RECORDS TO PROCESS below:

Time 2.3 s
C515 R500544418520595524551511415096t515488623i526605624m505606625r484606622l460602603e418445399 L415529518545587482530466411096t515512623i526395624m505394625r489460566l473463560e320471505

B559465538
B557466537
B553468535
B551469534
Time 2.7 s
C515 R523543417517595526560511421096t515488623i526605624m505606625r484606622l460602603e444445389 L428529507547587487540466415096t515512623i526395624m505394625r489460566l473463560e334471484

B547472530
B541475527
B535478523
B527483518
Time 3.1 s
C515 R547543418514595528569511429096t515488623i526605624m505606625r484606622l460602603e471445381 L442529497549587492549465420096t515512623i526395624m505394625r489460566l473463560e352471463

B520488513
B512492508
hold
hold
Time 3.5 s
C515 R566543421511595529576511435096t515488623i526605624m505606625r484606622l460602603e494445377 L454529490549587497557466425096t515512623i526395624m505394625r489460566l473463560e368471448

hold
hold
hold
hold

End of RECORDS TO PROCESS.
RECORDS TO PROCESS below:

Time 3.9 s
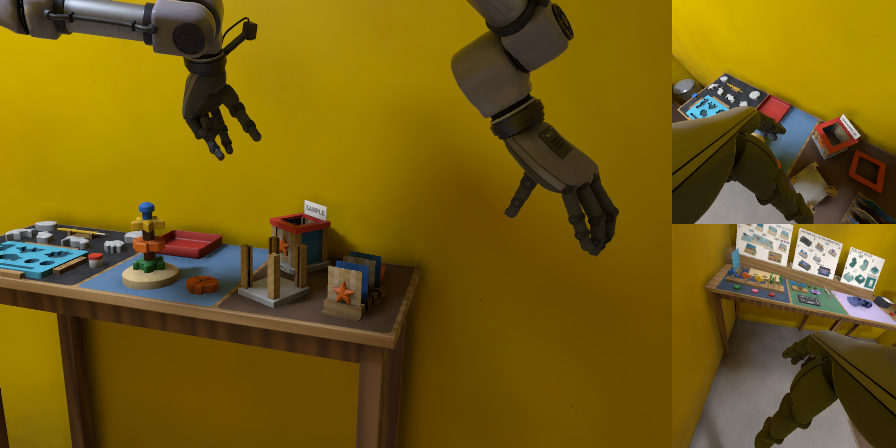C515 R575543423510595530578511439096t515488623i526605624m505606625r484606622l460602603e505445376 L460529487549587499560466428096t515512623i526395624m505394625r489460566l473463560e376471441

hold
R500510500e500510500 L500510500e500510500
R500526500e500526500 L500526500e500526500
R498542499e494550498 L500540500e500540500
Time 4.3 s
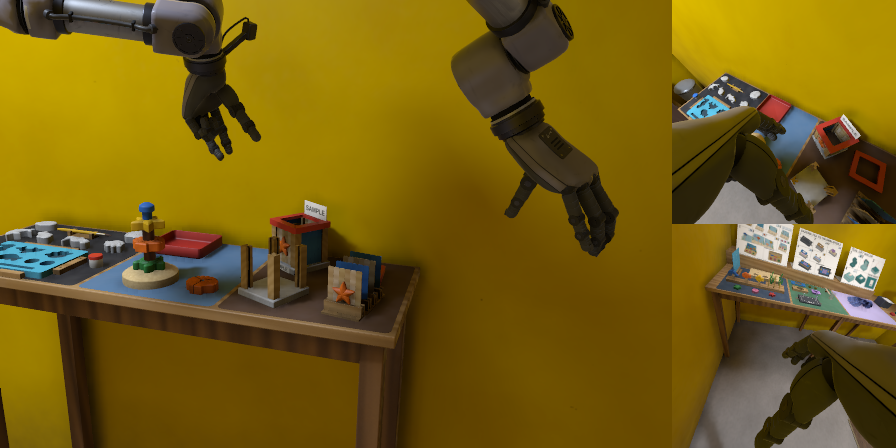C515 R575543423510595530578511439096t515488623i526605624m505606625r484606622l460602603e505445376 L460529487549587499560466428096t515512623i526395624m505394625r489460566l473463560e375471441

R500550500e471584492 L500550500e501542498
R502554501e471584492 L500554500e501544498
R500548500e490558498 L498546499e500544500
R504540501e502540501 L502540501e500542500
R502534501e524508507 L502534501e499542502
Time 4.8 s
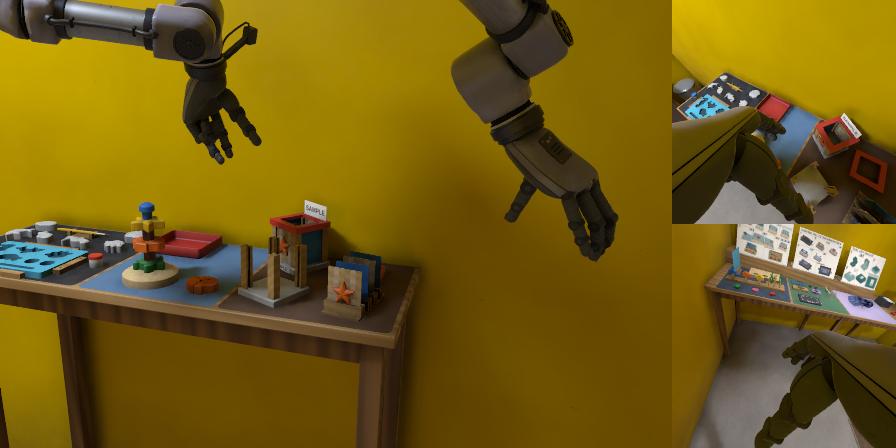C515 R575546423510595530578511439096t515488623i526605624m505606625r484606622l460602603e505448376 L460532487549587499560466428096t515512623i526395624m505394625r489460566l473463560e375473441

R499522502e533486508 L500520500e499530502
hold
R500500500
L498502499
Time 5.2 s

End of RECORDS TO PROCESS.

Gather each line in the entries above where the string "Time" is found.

Time 2.3 s
Time 2.7 s
Time 3.1 s
Time 3.5 s
Time 3.9 s
Time 4.3 s
Time 4.8 s
Time 5.2 s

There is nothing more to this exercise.